Baker: I don’t mean to make light of it – that almost sounds like renting a tuxedo and then having it fit to you.
Dr. Bollinger: Well, in the past that’s the way it had to be done. What the ConforMIS company is now able to do – we do a CT scan, a special X-ray imaging of that patient’s knee and their lower extremity and from that we’re able to create a patient- specific implant that will fit them and then only. If we make that implant and we decide that we don’t do the surgery, that implant literally is thrown away because it will fit no one else.
Baker: The advantage of this fit is what?
Dr. Bollinger: Better coverage of the bone. If we have better coverage of the bone, we should have better long-term support of that implant by the bone, and also, since each implant is a little bit different, we can design the articulation such that we maximize the bearing service so there’s less stress on the implant over the long haul, meaning that implant will last longer. And then the other aspects that I’ve found, it’s actually less surgery that I have to do. A lot of the planning and everything is also done by the computers. So I get an implant that would fit you.
Parallel that implant being made is a set of cutting guides that will minimize the amount of bone I have to remove to get this implant in place and minimizes the amount of soft tissue surgery I have to do to get the implant to fit you also. What that means is we’re finding less blood loss, less post-operative pain, a faster return to function. I’ve got patients that have been back to work in as little as two weeks full-duty, after a full knee replacement.
Baker: Custom fit, though, usually implies more cost?
Dr.
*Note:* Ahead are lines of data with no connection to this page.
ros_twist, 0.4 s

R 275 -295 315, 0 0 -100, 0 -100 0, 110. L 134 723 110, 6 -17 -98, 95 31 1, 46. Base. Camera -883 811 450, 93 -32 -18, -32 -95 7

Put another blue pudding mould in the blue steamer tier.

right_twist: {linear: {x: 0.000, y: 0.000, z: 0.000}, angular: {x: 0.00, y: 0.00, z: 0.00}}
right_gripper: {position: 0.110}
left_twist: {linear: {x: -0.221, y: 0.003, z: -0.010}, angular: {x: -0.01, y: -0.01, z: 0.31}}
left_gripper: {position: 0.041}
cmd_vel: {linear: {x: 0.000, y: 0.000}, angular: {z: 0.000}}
Bollinger: Unfortunately, in a Medicare population, Medicare predetermines they will pay x number of dollars for an implant, the surgery, and everything associated with the surgery. I’ve been using this custom implant in a younger population, because again, we’re conserving bone so that revision surgeries in the future are going to be easier. Younger patients are going to have more conventional insurance and I don’t have to be concerned the hospital is going to necessarily lose money if, as in Medicare situations, they only get x number of dollars to cover the cost of the surgery.
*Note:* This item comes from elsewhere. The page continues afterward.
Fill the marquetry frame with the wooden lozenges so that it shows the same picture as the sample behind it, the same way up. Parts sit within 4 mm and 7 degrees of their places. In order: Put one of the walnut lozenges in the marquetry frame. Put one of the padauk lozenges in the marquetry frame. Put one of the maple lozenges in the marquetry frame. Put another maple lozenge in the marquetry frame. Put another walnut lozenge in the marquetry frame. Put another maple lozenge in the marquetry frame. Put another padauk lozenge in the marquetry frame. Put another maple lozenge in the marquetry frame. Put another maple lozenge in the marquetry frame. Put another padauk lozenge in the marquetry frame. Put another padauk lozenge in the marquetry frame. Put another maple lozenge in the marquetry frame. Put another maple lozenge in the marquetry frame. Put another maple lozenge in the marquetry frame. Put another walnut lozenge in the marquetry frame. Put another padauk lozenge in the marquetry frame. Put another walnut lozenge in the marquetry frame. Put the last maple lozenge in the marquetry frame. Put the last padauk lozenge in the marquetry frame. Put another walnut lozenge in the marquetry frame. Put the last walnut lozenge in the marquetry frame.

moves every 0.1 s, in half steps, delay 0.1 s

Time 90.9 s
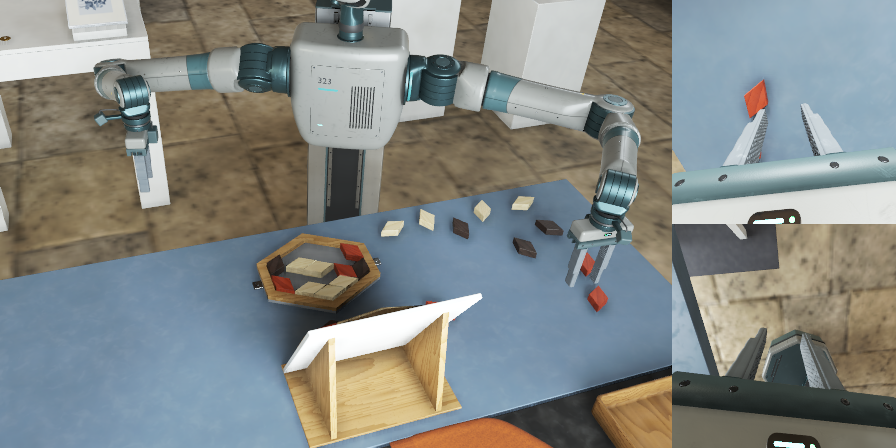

Baker: But I guess the question here then would be how cost affects the quality of care.
Dr. Bollinger: If, as a younger individual in your fifties – cause we baby boomers have been rough on our knees – we’re gonna see many more patients at a younger age that need total joint replacements. So if the cost is a little more, but it will last longer in the end, I think in a younger individual, it is very justifiable to definitely go with these custom type implants even though it costs a little more.
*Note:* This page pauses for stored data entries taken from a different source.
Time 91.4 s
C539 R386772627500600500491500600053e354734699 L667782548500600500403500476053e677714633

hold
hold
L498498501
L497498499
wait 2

Baker: But for older people or those on Medicare/Medicaid, we’re not talking about having to settle for less quality of care.
Dr. Bollinger: I think an implant that would fit you individually is always going to be better. But if I’ve got a patient that’s in their seventies that, you know, has a little less expectation as far as their activities, I feel I can use an off-the-shelf system and get them 15 years of function out of that knee.
Baker: The custom approach, the patient-specific approach, is this the way of the future, you think?
Dr. Bollinger: I think so. Right now this particular company has the technology to do this on almost any joint. Their emphasis is on the knee but they do envision possibilities shoulder joint replacements being custom, hip replacements being custom, ankle replacements have been discussed.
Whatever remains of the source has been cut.